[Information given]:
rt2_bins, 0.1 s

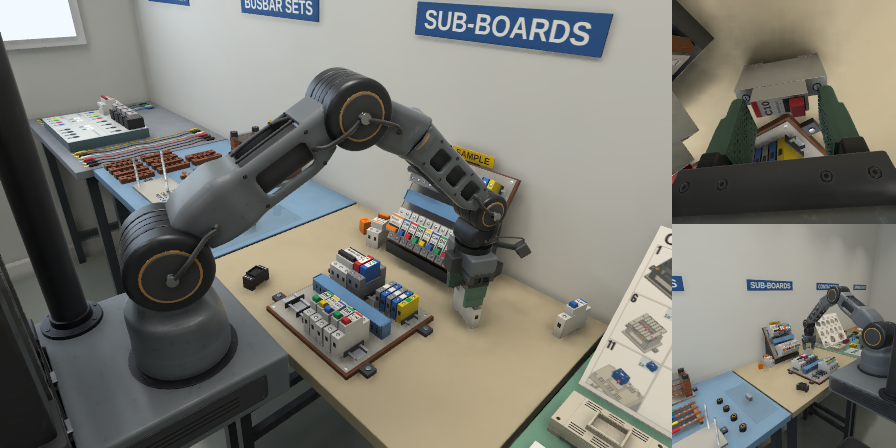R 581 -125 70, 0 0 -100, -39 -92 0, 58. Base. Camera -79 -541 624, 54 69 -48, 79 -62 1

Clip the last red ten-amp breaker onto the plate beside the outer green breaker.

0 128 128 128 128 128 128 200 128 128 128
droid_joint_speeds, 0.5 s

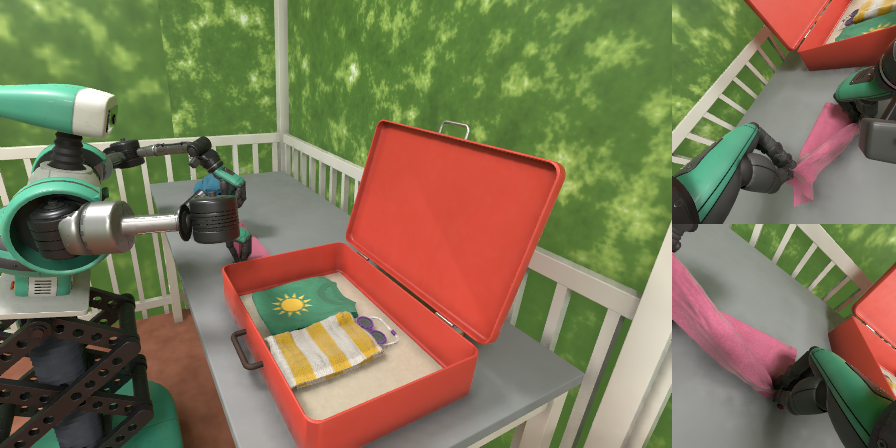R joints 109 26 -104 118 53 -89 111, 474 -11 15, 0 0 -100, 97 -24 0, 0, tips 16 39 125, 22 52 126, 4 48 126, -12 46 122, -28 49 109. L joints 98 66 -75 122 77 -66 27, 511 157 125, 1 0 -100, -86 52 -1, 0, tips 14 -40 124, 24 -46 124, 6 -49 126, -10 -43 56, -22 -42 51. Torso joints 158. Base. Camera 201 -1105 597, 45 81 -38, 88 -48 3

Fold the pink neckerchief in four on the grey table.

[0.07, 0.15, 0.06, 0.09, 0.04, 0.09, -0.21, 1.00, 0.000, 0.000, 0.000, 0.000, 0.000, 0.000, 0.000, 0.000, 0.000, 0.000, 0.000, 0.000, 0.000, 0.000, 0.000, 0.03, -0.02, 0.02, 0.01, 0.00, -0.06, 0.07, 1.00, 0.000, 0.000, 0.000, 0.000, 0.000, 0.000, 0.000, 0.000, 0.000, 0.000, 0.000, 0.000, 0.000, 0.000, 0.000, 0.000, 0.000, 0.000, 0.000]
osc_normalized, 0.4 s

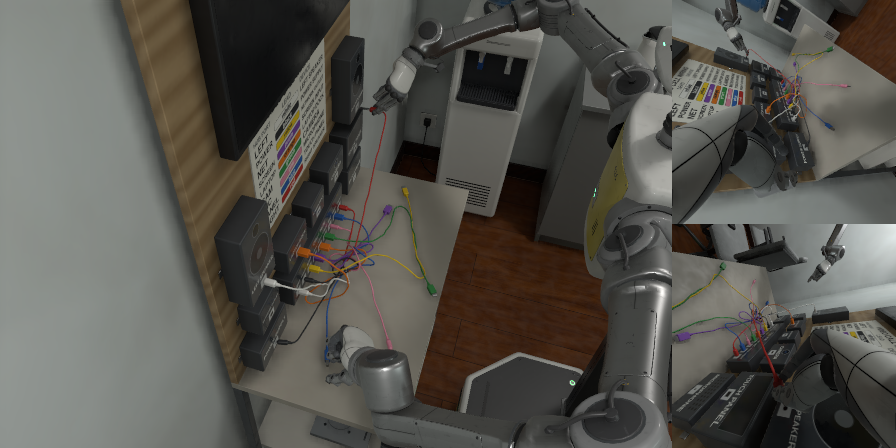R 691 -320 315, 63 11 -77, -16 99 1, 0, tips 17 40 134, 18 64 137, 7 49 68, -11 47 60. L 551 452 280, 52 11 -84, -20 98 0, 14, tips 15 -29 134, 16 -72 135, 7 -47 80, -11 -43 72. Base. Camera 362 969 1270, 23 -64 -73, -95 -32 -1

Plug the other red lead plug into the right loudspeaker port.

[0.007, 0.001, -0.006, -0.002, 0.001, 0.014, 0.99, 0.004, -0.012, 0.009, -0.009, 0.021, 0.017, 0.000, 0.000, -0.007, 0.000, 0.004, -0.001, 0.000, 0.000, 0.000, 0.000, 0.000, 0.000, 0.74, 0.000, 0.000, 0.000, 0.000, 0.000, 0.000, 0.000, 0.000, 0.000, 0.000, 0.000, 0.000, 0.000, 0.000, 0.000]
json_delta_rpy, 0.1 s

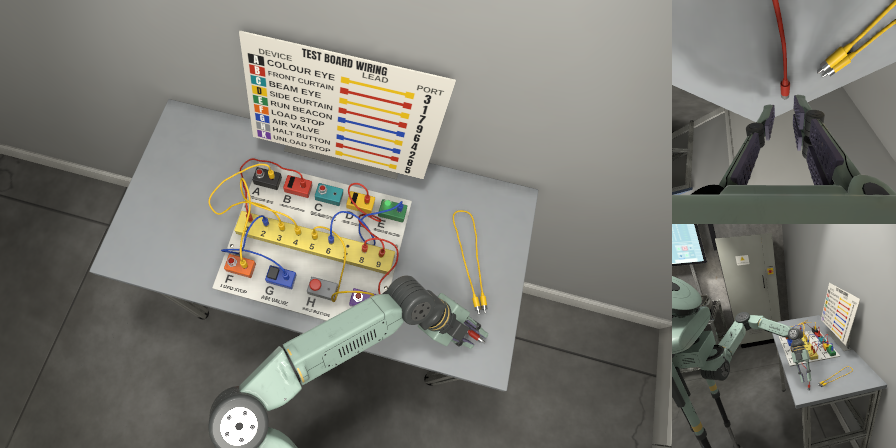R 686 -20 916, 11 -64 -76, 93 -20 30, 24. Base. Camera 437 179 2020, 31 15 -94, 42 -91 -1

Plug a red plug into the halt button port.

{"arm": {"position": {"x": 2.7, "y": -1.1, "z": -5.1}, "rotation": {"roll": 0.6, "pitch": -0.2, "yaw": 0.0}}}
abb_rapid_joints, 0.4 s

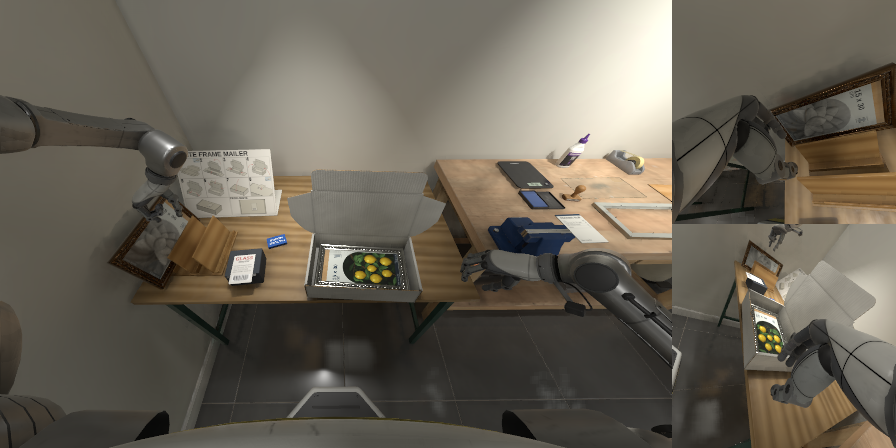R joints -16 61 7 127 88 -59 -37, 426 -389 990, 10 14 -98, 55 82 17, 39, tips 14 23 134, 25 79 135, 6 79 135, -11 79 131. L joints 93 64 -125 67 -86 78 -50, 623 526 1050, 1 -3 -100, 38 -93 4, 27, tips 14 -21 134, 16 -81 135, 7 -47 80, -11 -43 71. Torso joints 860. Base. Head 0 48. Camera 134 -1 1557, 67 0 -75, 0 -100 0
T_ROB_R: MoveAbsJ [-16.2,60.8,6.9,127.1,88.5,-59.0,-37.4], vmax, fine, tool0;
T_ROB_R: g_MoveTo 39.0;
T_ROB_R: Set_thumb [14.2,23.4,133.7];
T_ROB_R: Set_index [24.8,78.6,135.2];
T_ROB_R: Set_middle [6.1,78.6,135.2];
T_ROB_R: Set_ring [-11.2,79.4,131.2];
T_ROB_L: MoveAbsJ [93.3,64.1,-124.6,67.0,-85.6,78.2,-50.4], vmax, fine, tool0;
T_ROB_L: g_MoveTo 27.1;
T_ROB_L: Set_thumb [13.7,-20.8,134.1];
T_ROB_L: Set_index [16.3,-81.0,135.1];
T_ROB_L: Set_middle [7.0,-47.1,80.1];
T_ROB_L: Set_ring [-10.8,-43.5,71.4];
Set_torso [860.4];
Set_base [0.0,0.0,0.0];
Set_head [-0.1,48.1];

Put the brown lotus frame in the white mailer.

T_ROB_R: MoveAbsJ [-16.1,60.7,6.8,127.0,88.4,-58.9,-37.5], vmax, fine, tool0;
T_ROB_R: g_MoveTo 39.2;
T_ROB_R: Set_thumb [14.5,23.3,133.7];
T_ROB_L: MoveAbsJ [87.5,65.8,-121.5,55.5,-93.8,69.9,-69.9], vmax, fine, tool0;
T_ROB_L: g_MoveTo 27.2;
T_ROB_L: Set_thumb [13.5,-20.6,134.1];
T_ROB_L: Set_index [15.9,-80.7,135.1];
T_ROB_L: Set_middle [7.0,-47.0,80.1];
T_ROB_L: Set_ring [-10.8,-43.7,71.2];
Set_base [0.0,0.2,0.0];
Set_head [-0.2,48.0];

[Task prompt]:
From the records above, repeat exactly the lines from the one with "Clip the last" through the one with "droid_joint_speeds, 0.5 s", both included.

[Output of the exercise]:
Clip the last red ten-amp breaker onto the plate beside the outer green breaker.

0 128 128 128 128 128 128 200 128 128 128
droid_joint_speeds, 0.5 s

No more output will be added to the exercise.